How to mutate data in a system designed for immutable data
Welcome to our series of blog posts about things Sentry does that perhaps we shouldn’t do. Don’t get us wrong — we don’t regret our decisions. We’re sharing our notes in case you also choose the path less traveled. In this post, we look at how decisions made around prioritizing — or, as in our case, deprioritizing — mutability and consistency (in an ACID sense) affect database performance and how we deal with the fact that our data is mostly — but not totally — immutable.

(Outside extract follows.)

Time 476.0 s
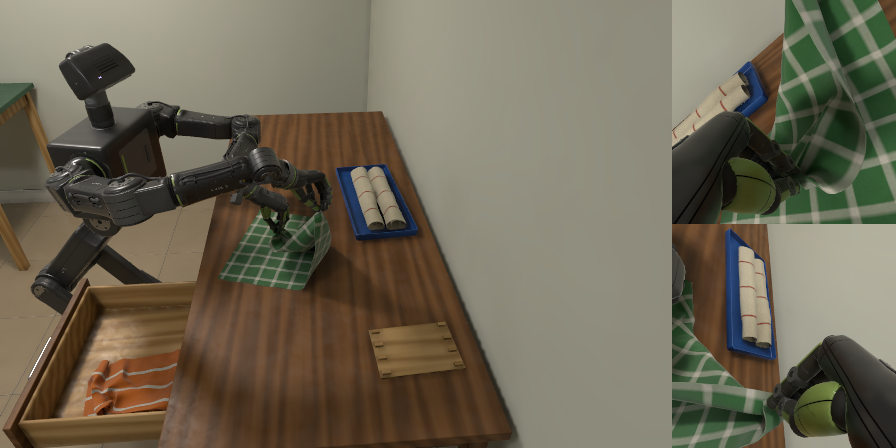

In another post published here earlier this year, we described some of the decision making that went into the design and architecture of Snuba, the primary storage and query service for Sentry’s event data. This project started out of necessity; months earlier, we discovered that the time and effort required to continuously scale our existing PostgreSQL-based solution for indexing event data was becoming an unsustainable burden.

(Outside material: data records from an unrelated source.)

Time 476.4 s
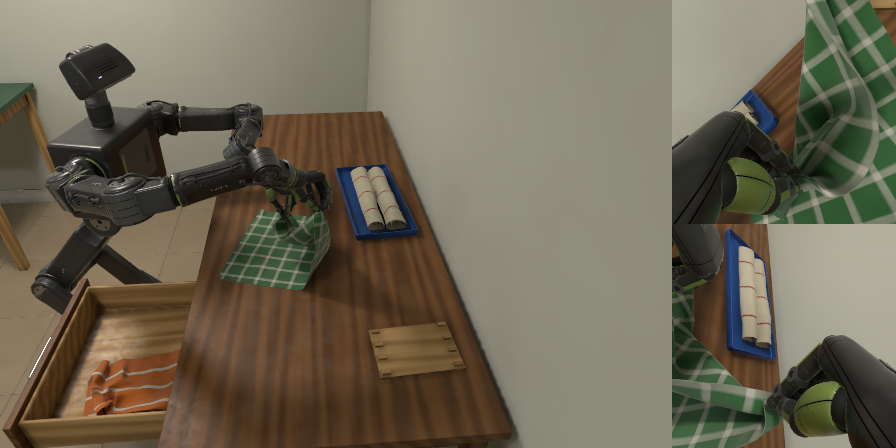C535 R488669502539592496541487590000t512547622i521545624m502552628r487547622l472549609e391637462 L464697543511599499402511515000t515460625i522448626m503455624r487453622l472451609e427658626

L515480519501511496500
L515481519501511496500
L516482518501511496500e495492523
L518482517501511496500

Sentry’s growth led to increased write and read load on our databases, and, even after countless rounds of query and index optimizations, we felt that our databases were always a hair’s breadth from the next performance tipping point or query planner meltdown. Increased write load also led to increased storage requirements (if you’re doing more writes, you’re going to need more places to put them), and we were running what felt like an inordinate number of servers with a lot of disks for the data they were responsible for storing. We knew that something had to change.

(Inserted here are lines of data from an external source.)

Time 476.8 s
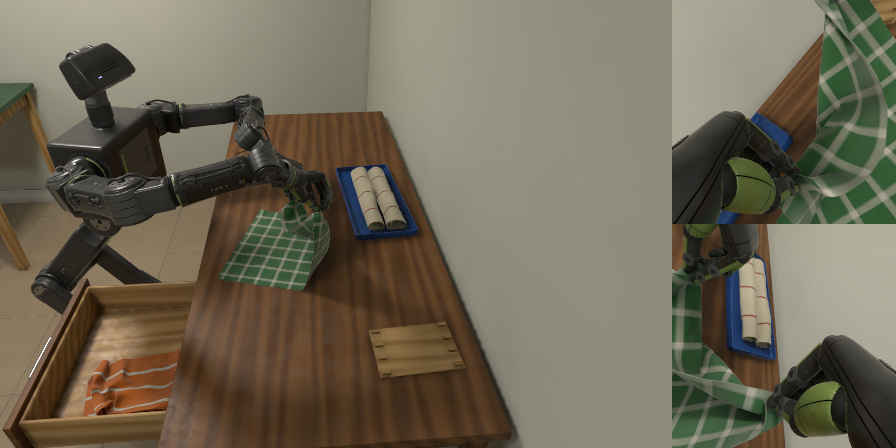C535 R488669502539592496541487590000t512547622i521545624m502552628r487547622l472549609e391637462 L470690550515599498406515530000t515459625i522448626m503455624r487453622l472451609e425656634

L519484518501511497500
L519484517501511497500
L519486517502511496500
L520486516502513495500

Here’s a look at how we attempted to understand which database system was right for us and how we adapted our approach when we encountered some unexpected challenges.
We knew that PostgreSQL wasn’t the right tool for this job, and many of the features that it provides — such as ACID transactions, MVCC semantics, and even row-based mutations — were ultimately unnecessary for the kinds of data that we were storing in it, as well as the types of queries we were running. In fact, not only were they unnecessary, but they caused performance issues at best, and had played a major role in our worst outage to date at worse. We can’t say that PostgreSQL was the problem — it served us well for years, and we still happily use it in many different parts of our application and infrastructure today without any intention of removing it — it just wasn’t the right solution for the problems we were facing any longer.
We realized that we needed a system oriented around fast aggregations over a large number of rows, and one optimized for bulk insertion of large amounts of data, rather than piecemeal insertion and mutation of individual rows.
Ultimately, after evaluating several options, we settled on ClickHouse, which is the database that currently underpins Snuba, our service for storing and searching event data. ClickHouse and PostgreSQL have very different architectures (some of which we’ll dive into more detail about a bit later), and these differences cause ClickHouse to perform extremely well for many of our needs: queries are fast, performance is predictable, and we’re able to filter and aggregate on more event attributes than we were able to before. Even more amazingly, we can do it with fewer machines and smaller disks due to the shockingly good compression that can be achieved with columnar data layouts.
ClickHouse can make many of these performance improvements because data that has been written is largely considered to be immutable, or not subject to change (or even deleted). Immutability plays a large role in database design, especially with large volumes of data — if you’re able to posit that data is immutable, DML statements like
DELETE are no longer necessary.
If you’re just inserting data that never changes, the necessity for transactions is reduced (or removed completely), and a whole class of problems in database architecture goes away. This strategy works well for us — in general, we consider events that are sent to Sentry immutable once they have been processed. This decision is mostly a practical one: for example, the browser version that a user was using when they encountered an error is effectively “frozen in time” when that event occurs. If that user later upgrades their browser version, the event that we recorded earlier doesn’t need to be rewritten to account for whatever version they’re using now.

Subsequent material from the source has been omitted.